Readers are invited by The Scientist to comment on the case. In his own right, Douglas says,
On June 3, I resigned from faculty and administrative positions at MIT, effective June 30. I did so because I perceived an unconscious discrimination against minorities and because my colleagues and the institute authorities did not act on my recommendations to address these issues. The timing was such that many of my colleagues thought I was resigning over the case of James Sherley, who was denied tenure in 2004 and went on a hunger strike earlier this year in protest. But my decision was based on the complex, insidious nature of discrimination in a university context.

Not to worry, Frank. Lots of people would understand. But here's something really interesting:
A key player in starting the mischief was Nancy Hopkins, about whom I wrote last year,
In an analogous situation, Larry Summers, a key project backer, lost his own presidency last year for nothing more than pointing out that women are not as well adapted to the hard sciences as men.

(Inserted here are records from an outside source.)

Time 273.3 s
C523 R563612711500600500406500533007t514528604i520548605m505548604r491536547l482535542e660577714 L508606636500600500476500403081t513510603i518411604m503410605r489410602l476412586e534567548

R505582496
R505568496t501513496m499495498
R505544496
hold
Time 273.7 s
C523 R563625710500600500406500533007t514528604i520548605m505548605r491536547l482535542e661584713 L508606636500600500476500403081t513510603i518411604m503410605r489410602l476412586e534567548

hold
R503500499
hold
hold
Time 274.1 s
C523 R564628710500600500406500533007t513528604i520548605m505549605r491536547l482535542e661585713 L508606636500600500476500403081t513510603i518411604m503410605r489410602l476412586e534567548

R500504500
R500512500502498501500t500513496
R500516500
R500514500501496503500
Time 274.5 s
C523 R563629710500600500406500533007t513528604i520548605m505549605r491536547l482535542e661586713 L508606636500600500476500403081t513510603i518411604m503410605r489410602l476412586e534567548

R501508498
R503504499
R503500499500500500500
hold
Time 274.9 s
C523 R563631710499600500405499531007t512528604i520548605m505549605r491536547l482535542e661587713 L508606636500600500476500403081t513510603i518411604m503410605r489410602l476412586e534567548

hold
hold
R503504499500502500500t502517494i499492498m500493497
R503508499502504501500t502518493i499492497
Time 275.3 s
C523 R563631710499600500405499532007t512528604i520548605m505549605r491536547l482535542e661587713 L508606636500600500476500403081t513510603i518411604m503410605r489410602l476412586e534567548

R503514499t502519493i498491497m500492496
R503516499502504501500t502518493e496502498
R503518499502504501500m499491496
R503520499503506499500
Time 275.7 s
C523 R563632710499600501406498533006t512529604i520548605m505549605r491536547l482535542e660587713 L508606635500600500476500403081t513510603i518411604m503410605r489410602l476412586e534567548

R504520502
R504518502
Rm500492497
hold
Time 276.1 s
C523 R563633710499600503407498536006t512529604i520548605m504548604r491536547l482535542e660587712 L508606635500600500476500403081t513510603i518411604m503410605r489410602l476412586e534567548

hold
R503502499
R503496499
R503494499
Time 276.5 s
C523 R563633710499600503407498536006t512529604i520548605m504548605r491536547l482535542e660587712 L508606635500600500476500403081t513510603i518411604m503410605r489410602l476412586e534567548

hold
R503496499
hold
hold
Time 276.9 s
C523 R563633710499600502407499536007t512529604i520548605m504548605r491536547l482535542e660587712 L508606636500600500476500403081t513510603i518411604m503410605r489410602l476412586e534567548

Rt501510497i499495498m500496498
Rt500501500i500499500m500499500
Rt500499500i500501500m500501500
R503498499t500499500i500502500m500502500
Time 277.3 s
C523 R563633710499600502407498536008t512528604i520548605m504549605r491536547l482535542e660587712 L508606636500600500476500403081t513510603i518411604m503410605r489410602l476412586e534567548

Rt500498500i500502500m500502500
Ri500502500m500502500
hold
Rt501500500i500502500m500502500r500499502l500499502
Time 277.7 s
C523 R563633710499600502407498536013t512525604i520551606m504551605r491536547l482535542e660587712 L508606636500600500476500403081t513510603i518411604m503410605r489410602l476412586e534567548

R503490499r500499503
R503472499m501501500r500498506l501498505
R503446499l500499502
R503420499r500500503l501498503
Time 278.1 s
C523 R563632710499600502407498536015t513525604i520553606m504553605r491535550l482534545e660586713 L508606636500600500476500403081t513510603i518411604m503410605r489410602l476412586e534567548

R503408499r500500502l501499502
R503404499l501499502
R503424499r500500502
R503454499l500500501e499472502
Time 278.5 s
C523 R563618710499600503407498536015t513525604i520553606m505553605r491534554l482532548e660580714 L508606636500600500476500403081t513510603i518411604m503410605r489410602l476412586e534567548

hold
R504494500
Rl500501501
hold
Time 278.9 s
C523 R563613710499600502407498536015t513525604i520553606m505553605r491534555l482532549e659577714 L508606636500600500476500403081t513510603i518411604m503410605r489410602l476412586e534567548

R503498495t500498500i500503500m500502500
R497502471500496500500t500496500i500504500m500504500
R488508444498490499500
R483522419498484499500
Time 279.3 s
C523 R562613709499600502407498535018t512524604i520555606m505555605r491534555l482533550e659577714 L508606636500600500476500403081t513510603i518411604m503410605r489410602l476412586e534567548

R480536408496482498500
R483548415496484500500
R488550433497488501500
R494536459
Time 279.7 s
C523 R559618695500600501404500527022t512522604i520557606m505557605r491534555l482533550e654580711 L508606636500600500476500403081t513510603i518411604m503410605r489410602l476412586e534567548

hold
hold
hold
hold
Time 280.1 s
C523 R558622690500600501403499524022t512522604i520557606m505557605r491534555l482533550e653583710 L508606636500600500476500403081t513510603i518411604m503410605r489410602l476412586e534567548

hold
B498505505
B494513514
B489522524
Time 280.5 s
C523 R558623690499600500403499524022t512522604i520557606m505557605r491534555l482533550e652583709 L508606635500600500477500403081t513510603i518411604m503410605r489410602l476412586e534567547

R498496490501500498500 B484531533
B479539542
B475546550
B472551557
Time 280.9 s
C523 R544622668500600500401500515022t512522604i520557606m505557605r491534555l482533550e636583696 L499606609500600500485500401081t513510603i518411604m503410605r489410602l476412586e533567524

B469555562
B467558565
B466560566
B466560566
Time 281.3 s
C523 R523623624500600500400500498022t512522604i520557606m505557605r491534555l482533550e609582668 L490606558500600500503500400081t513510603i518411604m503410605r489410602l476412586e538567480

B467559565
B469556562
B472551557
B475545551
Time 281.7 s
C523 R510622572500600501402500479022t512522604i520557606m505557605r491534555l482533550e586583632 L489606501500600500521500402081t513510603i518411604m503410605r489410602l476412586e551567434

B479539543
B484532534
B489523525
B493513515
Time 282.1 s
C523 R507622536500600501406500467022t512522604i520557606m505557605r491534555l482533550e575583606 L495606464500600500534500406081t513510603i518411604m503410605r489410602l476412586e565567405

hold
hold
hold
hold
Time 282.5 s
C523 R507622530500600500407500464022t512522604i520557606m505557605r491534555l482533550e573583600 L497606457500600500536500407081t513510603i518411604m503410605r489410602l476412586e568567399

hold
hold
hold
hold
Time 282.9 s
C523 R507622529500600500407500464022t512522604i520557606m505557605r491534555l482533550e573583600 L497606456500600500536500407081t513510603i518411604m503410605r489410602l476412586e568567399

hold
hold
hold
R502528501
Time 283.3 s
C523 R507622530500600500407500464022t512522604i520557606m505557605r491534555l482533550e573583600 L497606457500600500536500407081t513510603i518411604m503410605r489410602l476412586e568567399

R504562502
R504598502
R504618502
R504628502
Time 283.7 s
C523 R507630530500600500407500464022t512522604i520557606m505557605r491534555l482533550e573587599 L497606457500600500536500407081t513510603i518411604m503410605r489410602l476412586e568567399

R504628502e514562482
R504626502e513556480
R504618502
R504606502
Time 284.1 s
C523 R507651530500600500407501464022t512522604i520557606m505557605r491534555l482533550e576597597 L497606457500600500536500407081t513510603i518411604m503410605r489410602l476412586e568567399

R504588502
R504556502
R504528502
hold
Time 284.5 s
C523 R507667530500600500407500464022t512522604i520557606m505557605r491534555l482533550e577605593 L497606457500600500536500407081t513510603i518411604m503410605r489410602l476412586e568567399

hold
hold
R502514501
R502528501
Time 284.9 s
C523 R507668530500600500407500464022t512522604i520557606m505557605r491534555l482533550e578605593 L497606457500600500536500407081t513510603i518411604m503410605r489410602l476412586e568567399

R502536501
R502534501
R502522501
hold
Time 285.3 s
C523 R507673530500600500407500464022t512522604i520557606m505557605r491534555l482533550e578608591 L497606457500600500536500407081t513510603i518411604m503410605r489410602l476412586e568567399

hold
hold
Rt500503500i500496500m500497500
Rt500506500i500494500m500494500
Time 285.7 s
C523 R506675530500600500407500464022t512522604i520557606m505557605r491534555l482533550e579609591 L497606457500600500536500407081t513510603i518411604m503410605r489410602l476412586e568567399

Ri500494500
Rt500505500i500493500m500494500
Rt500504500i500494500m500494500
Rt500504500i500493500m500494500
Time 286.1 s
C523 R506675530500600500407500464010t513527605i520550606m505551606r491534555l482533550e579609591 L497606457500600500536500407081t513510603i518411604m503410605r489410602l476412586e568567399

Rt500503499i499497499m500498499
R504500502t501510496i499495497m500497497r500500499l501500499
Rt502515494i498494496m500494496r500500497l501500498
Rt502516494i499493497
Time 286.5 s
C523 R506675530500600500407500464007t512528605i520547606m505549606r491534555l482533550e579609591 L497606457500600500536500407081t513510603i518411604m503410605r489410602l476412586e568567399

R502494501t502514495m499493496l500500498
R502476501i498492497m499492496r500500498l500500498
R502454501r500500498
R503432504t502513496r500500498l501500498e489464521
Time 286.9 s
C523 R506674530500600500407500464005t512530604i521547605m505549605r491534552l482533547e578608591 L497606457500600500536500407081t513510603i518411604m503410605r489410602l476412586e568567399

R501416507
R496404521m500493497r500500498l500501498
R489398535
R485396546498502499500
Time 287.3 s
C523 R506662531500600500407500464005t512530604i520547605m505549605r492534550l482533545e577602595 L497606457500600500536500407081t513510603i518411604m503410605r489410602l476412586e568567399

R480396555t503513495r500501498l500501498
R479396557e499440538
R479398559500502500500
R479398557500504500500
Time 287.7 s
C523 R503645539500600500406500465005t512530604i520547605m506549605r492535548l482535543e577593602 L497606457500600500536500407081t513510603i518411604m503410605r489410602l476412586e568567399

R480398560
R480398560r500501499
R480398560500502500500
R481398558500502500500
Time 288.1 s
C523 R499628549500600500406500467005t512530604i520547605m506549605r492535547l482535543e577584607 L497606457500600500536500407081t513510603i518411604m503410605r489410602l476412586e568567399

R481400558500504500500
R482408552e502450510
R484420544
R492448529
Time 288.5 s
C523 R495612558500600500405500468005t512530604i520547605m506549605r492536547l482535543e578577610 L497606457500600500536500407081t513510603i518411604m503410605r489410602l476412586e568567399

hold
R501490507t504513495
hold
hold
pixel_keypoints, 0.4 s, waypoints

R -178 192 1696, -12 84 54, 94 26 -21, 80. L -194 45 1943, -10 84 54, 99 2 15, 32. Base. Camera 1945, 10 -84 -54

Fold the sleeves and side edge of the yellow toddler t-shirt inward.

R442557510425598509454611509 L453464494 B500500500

That fact is massively overdetermined by evidence, but what does evidence matter in the face of a demand to demonstrate a politically correct proposition rather than a factually based one?

Indeed, one phase of Summers' difficulties over his remarks on women in science provides a sobering lesson as to what to expect from the Harvard OoL project.

Biology prof Nancy Hopkins walked out of Summers' talk, proclaiming that his remarks made her sick. Specifically, she told The Globe ,that if she hadn't left, she "would've either blacked out or thrown up."

Now, ... what if a hard science guy announced that challenges from his colleagues cause him to nearly black out or throw up unless he can just walk out on them? Should he be given a demanding chair? For that matter, which of the ID theorists is having a nervous breakdown because of remarks made by the adult toddlers over at the Thumb? People do not have to be tough in order to survive (it often pays better to be nice, actually), but they do have to be tough in order to survive certain types of positions.

I guess American academics need to decide if they want to live on their knees, and if the latter, to kneel to just everyone who gets sick or throws a fit?

(Note: I also wrote a series on peer review, why it often comes to be dominated by mediocrities whose mission in life is to swat down new ideas. A number of proposals for reform are under discussion.)